Я улыбнулась. Славное приветствие из уст женщины, с которой я не виделась четыре года и которая с детства заменяла мне мать. Однако ничего другого я и не ожидала: Фанни никогда не сюсюкала и любые проявления нежности называла «дуростью» Она давала волю своим чувствам, только когда могла выразить неодобрение. Но это не мешало ей окружать меня заботой, следить, чтобы я была вовремя накормлена и тепло одета. Кружев, оборочек и прочих «финтифлюшек», по выражению Фанни, мне носить не позволялось. Фанни гордилась своей откровенностью и прямотой, зачастую граничащей с грубостью. Ценя безусловные достоинства Фанни, я тосковала по нежности, пусть даже не вполне искренней. Сейчас все эти воспоминания разом нахлынули на меня. Фанни тем временем разглядывала мое платье, и рот ее скептически кривился. Редко улыбавшаяся от удовольствия, она всегда была готова на презрительную насмешку.
– Так вот, стало быть, что носят в тамошних краях? – изрекла она, и губы ее снова дрогнули.
Я сдержанно кивнула.
– Отец дома?
– Ба, да это же Кэти... – Это был отцовский голос, и сам он уже спускался по лестнице в холл, – бледный, глаза в темных кругах. Мне вдруг подумалось: у него такой потерянный вид, будто он чужой в этом доме, да и вообще в этой эпохе.
– Отец!
Мы обнялись, но отцовская приветливость была напускной, неискренней. Мне показалось, что он вовсе не рад моему возвращению, что без меня ему было лучше и он предпочел бы, чтобы я осталась во Франции.
Стоя в сумрачном холле, не проведя в родительском доме и пяти минут, я ощутила тоску и желание убежать.
Ах, если бы здесь был дядя Дик, я чувствовала бы себя совсем по-другому…
Дом сомкнулся вокруг меня. Оказавшись в своей комнате, я первым делом подняла жалюзи, впустив солнце, и распахнула окно. Отсюда, с верхнего этажа, открывался чудесный вид на вересковую пустошь, и настроение у меня немного улучшилось. Окружающий пейзаж совсем не изменился и по-прежнему восхищал меня; я вспомнила, как в детстве любила скакать здесь на своем пони, пусть даже в сопровождении одного из конюхов. Когда дядя Дик бывал дома, мы выезжали вдвоем и пускали лошадей в галоп, так что ветер свистел в ушах. Случалось, мы заглядывали в кузницу Тома Энтвистла подковать лошадь, и я сидела на высоком табурете, вдыхая едкий дымный запах и отхлебывая из стакана домашнее вино. От вина голова у меня слегка кружилась, и это очень веселило дядю Дика.
– Ох и шутник же вы, капитан Кордер, – говорил ему тогда Том Энтвистл.

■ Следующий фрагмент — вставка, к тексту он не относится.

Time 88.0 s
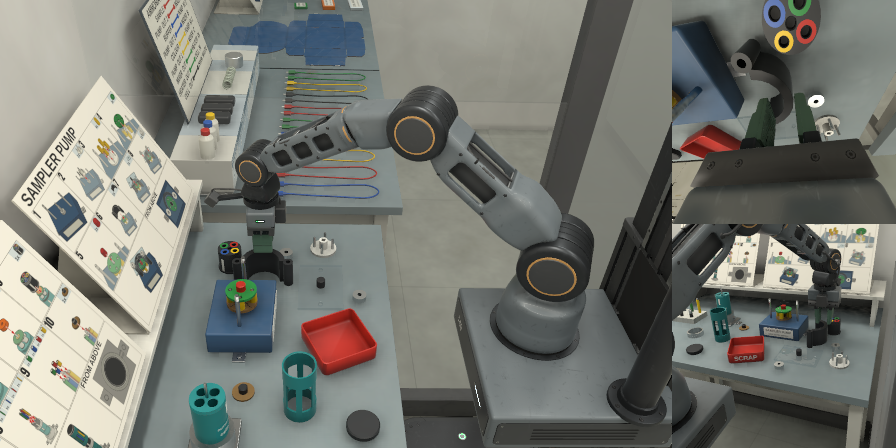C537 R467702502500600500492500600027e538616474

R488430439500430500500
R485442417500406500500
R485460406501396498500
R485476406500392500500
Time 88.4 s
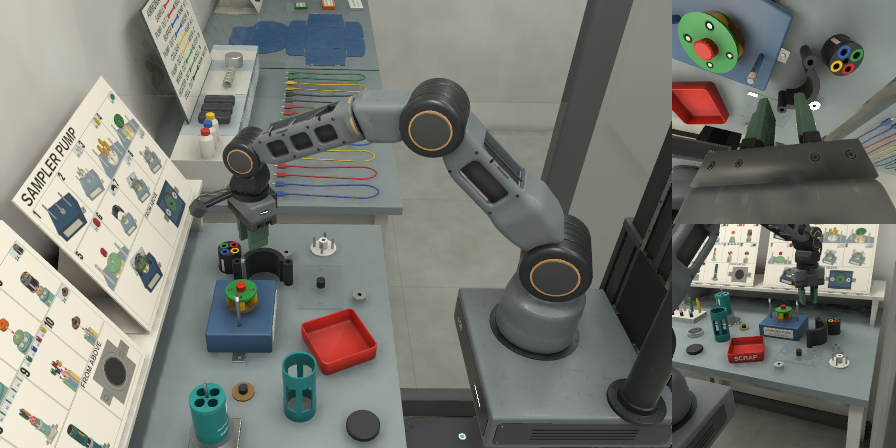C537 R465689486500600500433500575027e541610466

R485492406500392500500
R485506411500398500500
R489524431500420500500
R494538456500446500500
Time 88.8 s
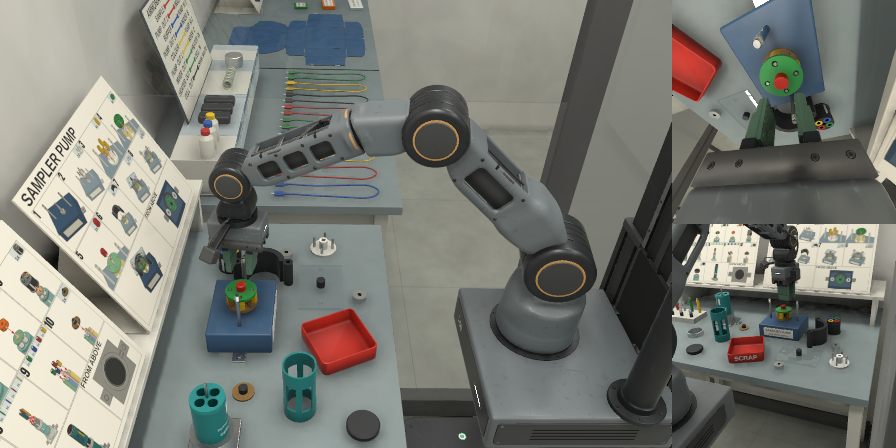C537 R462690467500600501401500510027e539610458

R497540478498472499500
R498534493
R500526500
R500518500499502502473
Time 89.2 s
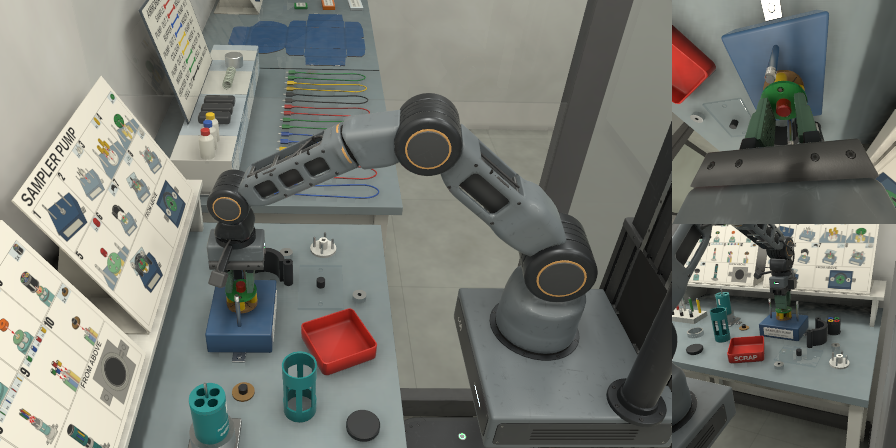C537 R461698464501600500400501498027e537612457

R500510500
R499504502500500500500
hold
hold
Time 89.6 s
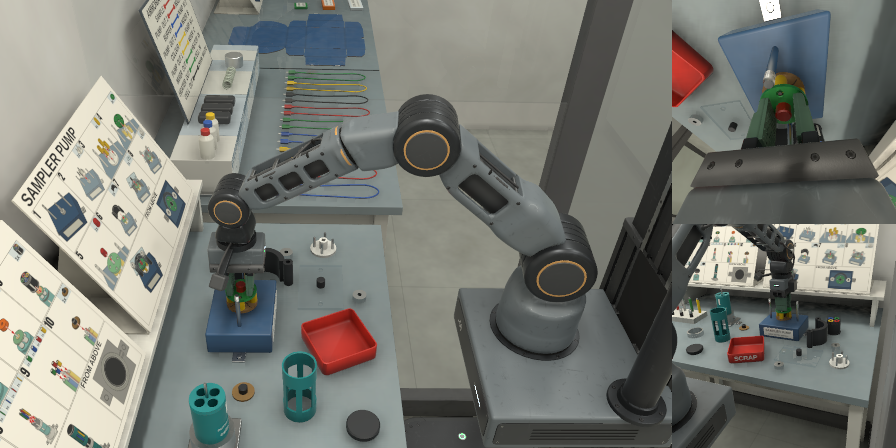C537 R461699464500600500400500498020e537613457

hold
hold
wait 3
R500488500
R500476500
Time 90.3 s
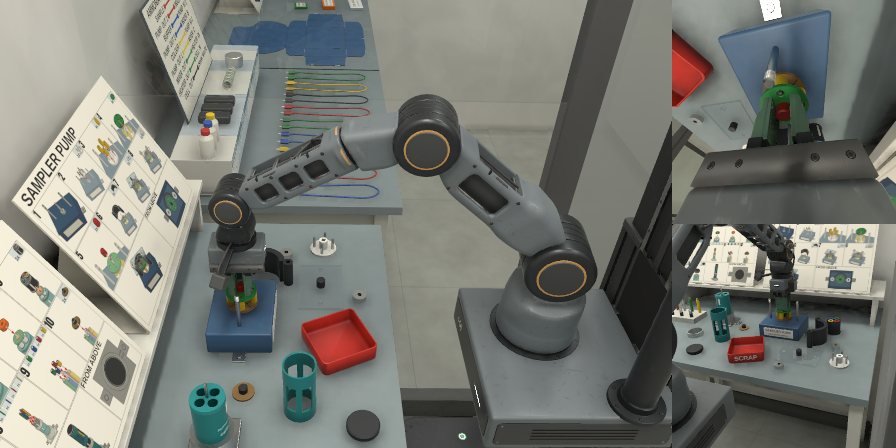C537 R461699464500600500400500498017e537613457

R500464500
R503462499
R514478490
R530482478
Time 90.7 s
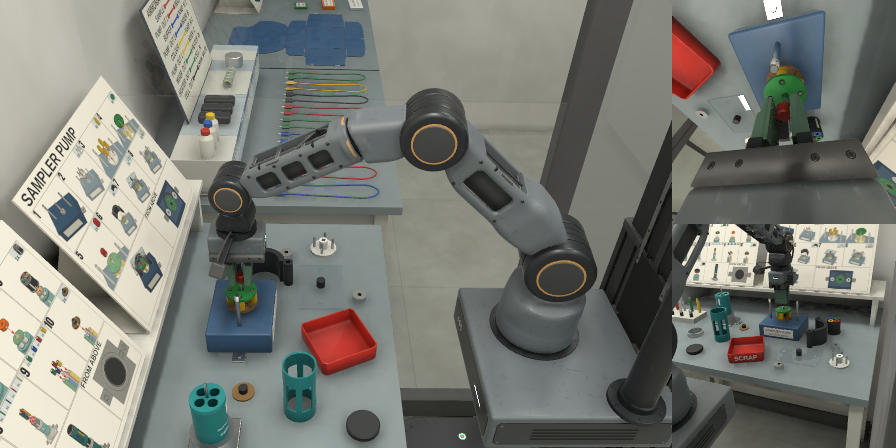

Дяде Дику хотелось воспитать меня по своему образу и подобию, а поскольку и я мечтала о том же, мы с ним отлично ладили.
Вспомнив былые прогулки, я решила завтра же отправлюсь на пустошь... на сей раз – одна.
Каким же длинным показался мне тот первый день! Я обошла дом, заглядывая во все комнаты – сумрачные комнаты с занавешенными окнами. У нас было две служанки – обе уже немолодые, они казались бледными копиями Фанни, что, впрочем, было неудивительно, ведь она сама выбрала и вышколила их. Двое младших конюхов помогали Джемми Беллу, они же ухаживали за садом. Мой отец не имел профессии, он был тем, что обычно называется джентльменом. С отличием закончив Оксфорд, он некоторое время преподавал, потом увлекся археологией и занимался раскопками в Греции и Египте, первое время после свадьбы моя мать сопровождала его в этих поездках, но перед моим рождением они осели в Йоркшире, отец собирался писать научные труды по археологии и философии, кроме того, у него был талант к живописи. Дядя Дик частенько говаривал, что мой отец, на беду, слишком одарен, в то время как у него, дяди Дика, не было выбора, вот он и стал простым моряком.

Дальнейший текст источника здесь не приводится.